After completing tests on the wafer, the wafer is diced into separate chips
and assembled into separate packages. These packaged chips are tested for
defects and then endure burn-in tests lasting approximately two days at
elevated temperatures of 125.degree. C. After passing the burn-in test,
the devices encounter the manufacturer's final tests. These
time-consuming, expensive tests include a pattern disturb test and write
recovery test in addition to other tests. The chip manufacturer ships
passing devices to customers who typically conduct the incoming screening
tests on a sample of the devices. After installing these devices into
memory systems, the customer tests the memory systems. These tests
typically include a second burn-in test.
The testing and manufacturing procedures of the prior art have numerous
disadvantages. Prior-art procedures use expensive equipment. The prior art
handles the chips extensively and exposes them to electrostatic discharge
and other hostile conditions that cause failures. Additionally, prior-art
procedures inefficiently test for pattern sensitive defects. Pattern
sensitive defects are memory defects that cause failures when the bits
have a particular configuration.
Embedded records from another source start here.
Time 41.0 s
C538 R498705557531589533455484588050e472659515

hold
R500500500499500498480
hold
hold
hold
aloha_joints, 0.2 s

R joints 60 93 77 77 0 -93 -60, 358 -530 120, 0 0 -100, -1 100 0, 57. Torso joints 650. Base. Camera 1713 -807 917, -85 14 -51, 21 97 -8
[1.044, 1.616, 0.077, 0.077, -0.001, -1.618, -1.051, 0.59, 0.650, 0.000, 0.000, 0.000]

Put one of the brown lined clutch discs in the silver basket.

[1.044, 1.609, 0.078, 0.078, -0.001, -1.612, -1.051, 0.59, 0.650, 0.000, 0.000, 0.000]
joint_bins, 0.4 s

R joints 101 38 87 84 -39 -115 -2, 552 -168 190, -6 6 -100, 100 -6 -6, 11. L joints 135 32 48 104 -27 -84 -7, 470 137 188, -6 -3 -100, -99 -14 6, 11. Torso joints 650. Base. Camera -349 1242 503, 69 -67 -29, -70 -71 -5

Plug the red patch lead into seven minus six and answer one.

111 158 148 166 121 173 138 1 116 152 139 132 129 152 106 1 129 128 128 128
The prior art conducts tests for these
pattern sensitive defects by storing every possible combination of ones
and zeros into the memory. Obviously, this procedure is very time
consuming if not impossible. Therefore, prior-art procedures miss some
pattern sensitive defects. These undetected defects will cause system
failures when they occur during field use.
Another disadvantage of prior-art testing and manufacturing procedures is
the limited repair capability. The laser repair procedure of the prior art
can only repair a small number of cell, column, or row defects.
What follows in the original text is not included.